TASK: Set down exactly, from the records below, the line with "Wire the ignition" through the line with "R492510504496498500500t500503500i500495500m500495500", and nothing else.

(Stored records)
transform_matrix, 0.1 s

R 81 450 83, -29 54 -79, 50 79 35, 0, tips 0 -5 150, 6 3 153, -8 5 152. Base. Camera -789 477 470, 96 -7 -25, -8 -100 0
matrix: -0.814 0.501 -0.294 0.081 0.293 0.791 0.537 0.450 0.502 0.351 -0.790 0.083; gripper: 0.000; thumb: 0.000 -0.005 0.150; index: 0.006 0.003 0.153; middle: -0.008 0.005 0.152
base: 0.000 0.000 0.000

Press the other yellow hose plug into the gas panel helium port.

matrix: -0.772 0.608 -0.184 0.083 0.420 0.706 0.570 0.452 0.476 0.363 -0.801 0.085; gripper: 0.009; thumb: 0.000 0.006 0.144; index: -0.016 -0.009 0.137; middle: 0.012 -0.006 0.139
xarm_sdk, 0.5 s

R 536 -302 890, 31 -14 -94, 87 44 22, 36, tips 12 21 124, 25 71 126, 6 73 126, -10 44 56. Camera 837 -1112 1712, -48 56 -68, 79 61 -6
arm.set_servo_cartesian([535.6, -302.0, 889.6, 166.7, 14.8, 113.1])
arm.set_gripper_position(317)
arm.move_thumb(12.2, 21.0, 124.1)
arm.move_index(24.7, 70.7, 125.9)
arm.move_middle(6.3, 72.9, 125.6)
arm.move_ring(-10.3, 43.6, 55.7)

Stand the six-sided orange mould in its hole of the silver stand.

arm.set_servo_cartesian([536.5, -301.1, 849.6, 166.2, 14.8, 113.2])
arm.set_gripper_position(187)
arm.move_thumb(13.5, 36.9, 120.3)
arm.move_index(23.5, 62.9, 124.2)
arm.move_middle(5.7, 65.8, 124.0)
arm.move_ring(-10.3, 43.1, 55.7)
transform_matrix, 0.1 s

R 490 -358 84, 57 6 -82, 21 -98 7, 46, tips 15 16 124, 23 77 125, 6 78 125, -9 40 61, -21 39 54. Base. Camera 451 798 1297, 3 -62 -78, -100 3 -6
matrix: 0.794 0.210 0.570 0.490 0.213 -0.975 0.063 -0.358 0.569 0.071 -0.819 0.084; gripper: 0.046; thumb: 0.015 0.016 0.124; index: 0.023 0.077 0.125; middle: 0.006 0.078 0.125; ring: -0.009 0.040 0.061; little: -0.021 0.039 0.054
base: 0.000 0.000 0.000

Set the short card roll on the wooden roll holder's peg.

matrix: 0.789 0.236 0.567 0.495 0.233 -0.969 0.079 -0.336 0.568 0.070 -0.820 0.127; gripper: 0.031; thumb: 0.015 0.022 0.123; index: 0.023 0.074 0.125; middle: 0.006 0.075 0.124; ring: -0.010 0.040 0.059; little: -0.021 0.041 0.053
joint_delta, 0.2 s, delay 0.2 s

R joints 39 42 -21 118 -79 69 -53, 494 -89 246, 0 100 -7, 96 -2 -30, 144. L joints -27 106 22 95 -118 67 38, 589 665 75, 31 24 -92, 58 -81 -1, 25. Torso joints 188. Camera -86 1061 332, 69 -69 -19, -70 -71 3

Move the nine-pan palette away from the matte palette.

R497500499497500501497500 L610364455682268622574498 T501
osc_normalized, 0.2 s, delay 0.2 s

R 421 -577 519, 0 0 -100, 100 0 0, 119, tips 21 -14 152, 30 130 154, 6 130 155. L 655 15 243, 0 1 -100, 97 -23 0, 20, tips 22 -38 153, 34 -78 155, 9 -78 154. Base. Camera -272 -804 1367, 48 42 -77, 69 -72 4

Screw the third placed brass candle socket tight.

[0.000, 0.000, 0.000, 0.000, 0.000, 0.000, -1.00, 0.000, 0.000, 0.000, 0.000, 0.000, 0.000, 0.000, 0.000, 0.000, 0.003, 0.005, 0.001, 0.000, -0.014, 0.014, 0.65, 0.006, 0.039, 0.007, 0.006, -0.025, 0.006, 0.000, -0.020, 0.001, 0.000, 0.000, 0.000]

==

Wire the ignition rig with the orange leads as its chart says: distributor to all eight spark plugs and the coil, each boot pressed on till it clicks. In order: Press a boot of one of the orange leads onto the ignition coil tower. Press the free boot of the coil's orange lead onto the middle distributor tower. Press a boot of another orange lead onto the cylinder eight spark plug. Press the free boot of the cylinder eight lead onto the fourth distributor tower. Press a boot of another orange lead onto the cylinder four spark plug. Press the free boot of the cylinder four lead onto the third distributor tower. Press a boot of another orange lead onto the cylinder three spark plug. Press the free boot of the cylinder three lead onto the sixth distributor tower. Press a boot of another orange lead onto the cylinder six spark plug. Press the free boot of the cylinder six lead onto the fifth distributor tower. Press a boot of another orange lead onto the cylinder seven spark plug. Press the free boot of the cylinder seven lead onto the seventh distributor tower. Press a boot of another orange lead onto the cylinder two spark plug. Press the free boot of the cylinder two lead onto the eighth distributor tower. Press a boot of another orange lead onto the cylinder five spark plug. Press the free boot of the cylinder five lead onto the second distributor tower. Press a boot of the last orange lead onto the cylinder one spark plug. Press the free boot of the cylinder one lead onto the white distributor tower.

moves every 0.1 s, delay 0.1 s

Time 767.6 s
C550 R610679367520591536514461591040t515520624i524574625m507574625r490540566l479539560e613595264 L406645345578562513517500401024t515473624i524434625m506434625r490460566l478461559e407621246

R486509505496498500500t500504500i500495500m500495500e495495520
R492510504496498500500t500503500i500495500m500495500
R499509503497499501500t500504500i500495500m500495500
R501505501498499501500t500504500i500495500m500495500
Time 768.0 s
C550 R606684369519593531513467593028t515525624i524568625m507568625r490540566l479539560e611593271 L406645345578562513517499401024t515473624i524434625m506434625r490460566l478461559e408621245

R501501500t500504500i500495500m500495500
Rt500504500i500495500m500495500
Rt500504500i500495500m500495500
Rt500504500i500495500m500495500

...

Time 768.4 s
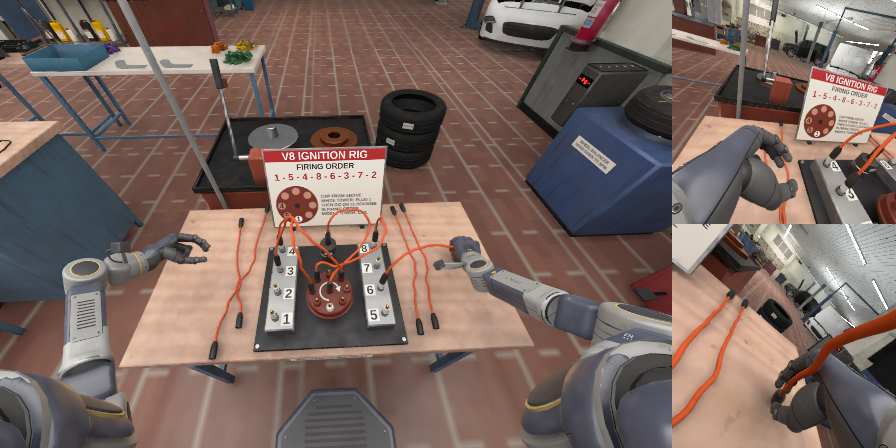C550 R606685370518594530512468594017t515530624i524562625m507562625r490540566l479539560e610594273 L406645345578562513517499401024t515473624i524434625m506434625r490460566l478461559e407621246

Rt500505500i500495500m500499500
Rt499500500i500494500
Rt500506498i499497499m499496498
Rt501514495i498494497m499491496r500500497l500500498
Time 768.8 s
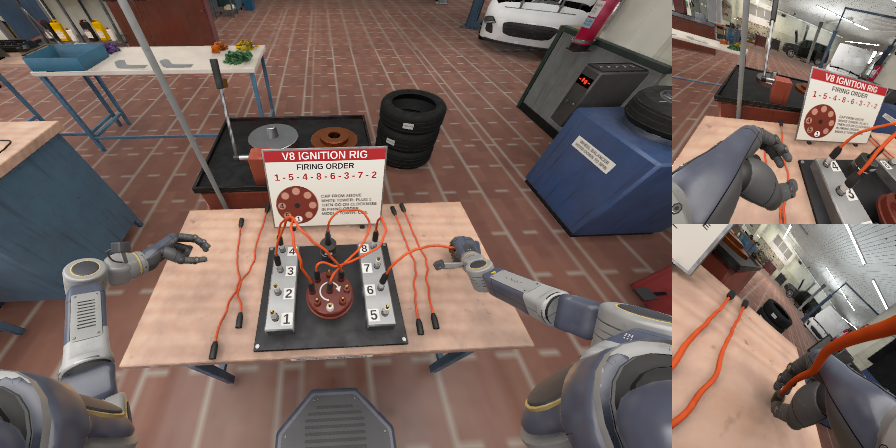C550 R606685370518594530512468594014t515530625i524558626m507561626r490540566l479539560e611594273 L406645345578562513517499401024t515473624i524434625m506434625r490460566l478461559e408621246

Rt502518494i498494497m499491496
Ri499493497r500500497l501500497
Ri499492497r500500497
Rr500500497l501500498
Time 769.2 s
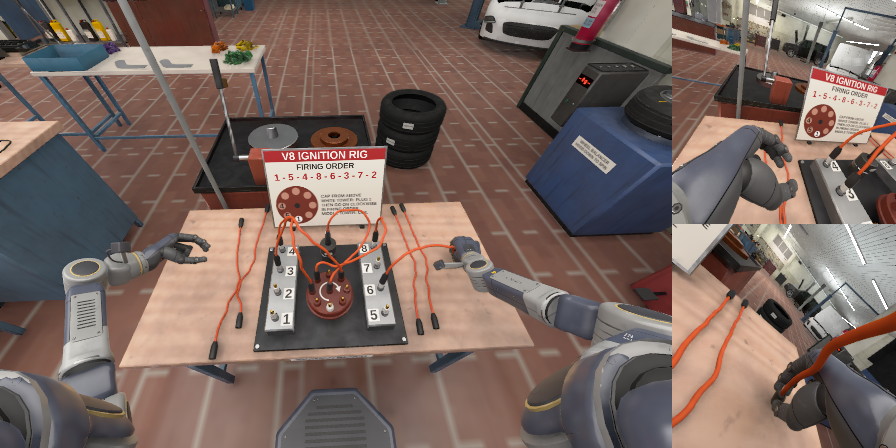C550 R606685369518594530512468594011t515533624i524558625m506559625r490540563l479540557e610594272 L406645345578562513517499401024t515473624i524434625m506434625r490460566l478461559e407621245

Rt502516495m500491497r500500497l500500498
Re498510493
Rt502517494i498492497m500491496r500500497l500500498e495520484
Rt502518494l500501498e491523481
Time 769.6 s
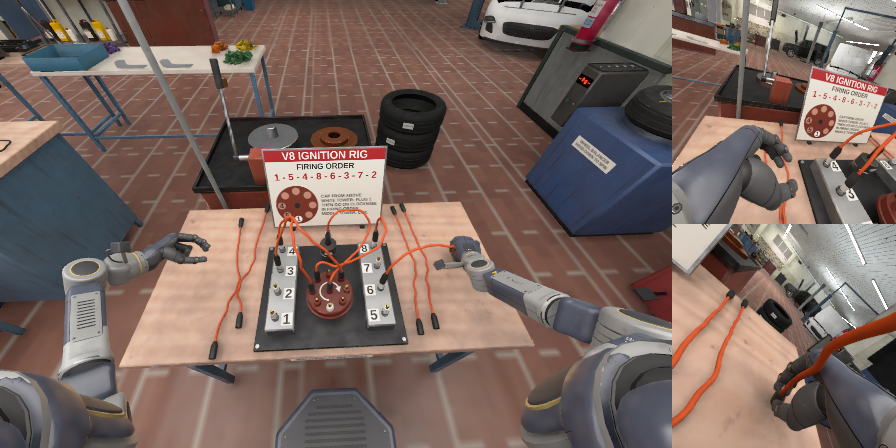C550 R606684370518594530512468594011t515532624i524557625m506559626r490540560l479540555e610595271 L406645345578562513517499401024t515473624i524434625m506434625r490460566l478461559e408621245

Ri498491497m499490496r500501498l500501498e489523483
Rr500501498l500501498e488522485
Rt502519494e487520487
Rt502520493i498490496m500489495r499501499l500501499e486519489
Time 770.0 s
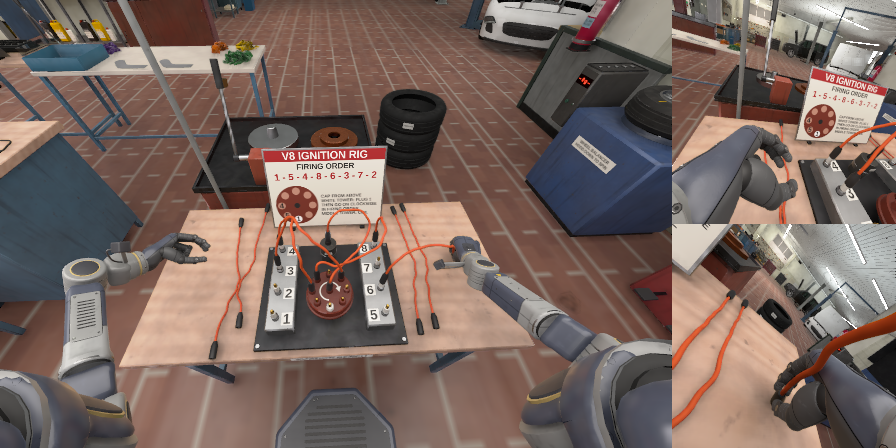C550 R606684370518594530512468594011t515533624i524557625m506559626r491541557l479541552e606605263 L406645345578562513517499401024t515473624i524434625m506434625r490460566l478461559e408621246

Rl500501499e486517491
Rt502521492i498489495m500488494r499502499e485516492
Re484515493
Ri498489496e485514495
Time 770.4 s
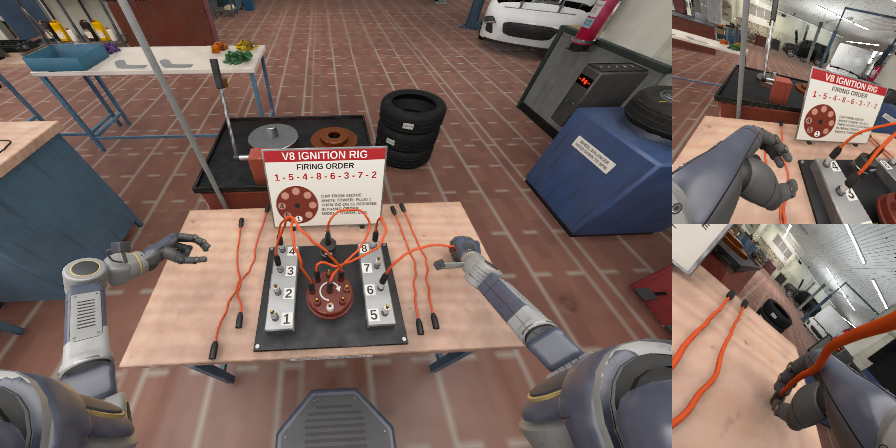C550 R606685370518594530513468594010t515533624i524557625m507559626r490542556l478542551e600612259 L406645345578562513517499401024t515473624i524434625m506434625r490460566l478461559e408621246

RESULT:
Wire the ignition rig with the orange leads as its chart says: distributor to all eight spark plugs and the coil, each boot pressed on till it clicks. In order: Press a boot of one of the orange leads onto the ignition coil tower. Press the free boot of the coil's orange lead onto the middle distributor tower. Press a boot of another orange lead onto the cylinder eight spark plug. Press the free boot of the cylinder eight lead onto the fourth distributor tower. Press a boot of another orange lead onto the cylinder four spark plug. Press the free boot of the cylinder four lead onto the third distributor tower. Press a boot of another orange lead onto the cylinder three spark plug. Press the free boot of the cylinder three lead onto the sixth distributor tower. Press a boot of another orange lead onto the cylinder six spark plug. Press the free boot of the cylinder six lead onto the fifth distributor tower. Press a boot of another orange lead onto the cylinder seven spark plug. Press the free boot of the cylinder seven lead onto the seventh distributor tower. Press a boot of another orange lead onto the cylinder two spark plug. Press the free boot of the cylinder two lead onto the eighth distributor tower. Press a boot of another orange lead onto the cylinder five spark plug. Press the free boot of the cylinder five lead onto the second distributor tower. Press a boot of the last orange lead onto the cylinder one spark plug. Press the free boot of the cylinder one lead onto the white distributor tower.

moves every 0.1 s, delay 0.1 s

Time 767.6 s
C550 R610679367520591536514461591040t515520624i524574625m507574625r490540566l479539560e613595264 L406645345578562513517500401024t515473624i524434625m506434625r490460566l478461559e407621246

R486509505496498500500t500504500i500495500m500495500e495495520
R492510504496498500500t500503500i500495500m500495500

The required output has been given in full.